Shepherd N A, Baxter K J, Love S B
Department of Histopathology, Gloucestershire Royal Hospital, Gloucester.
J Clin Pathol. 1995 Sep;48(9):849-55. doi: 10.1136/jcp.48.9.849.
To evaluate the influence of involvement of the peritoneal surface by carcinoma of the rectum on local recurrence and prognosis.
Prospective analysis of pathological prognostic factors in 209 resections for rectal carcinoma between 1988 and 1993 with meticulous pathological technique particularly to assess the relation of tumour to the peritoneal surface. Comprehensive clinical follow up with cause of death established from all available sources of information (hospital and general practitioner data) with necropsies where necessary. Local recurrence was determined by accepted clinical, radiological and pathological criteria.

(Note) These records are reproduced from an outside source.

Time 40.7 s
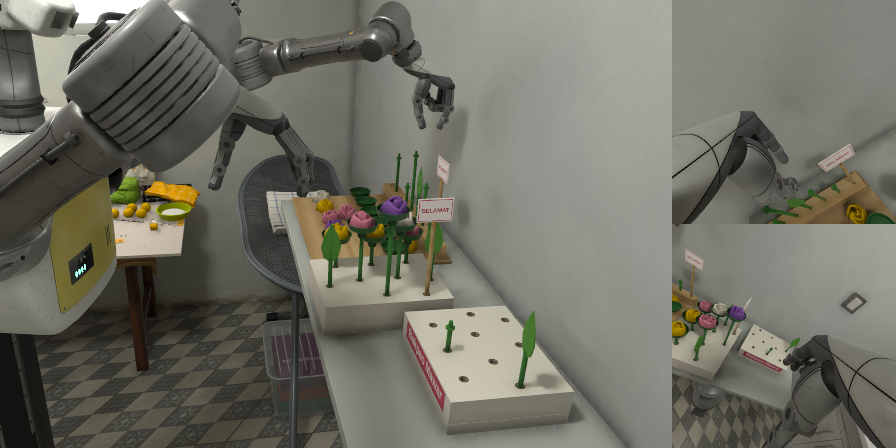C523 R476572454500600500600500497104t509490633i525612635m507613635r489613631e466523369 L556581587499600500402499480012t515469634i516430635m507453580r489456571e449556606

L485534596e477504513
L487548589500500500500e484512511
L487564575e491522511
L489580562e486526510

Local peritoneal involvement was detected in 25.8% (54/209) of cases. It was more common in women and was associated with tumour differentiation, size and site, and lymph node involvement. Local peritoneal involvement showed considerable prognostic disadvantage in all cases and in curative cases alone. Multivariate analysis demonstrated independent prognostic disadvantage for all cases although this was lost in the curative group. With a 30 month median follow up time, comprehensive clinical surveillance detected 25 (12.0%) local recurrences. Thirteen (52%) palliative cases had shown spread to involve the mesorectal (deep, circumferential) resection margin. Of the 12 curative cases, six were upper rectal cancers with local peritoneal involvement suggesting that tumour seeding into the pelvic peritoneal cavity was the cause of local recurrence. Local recurrence of the six other rectal tumours was probably because of intraluminal seeding in two, involvement of the distal margin in one, extensive extramural venous involvement in two, and tumour spread to the bladder in one.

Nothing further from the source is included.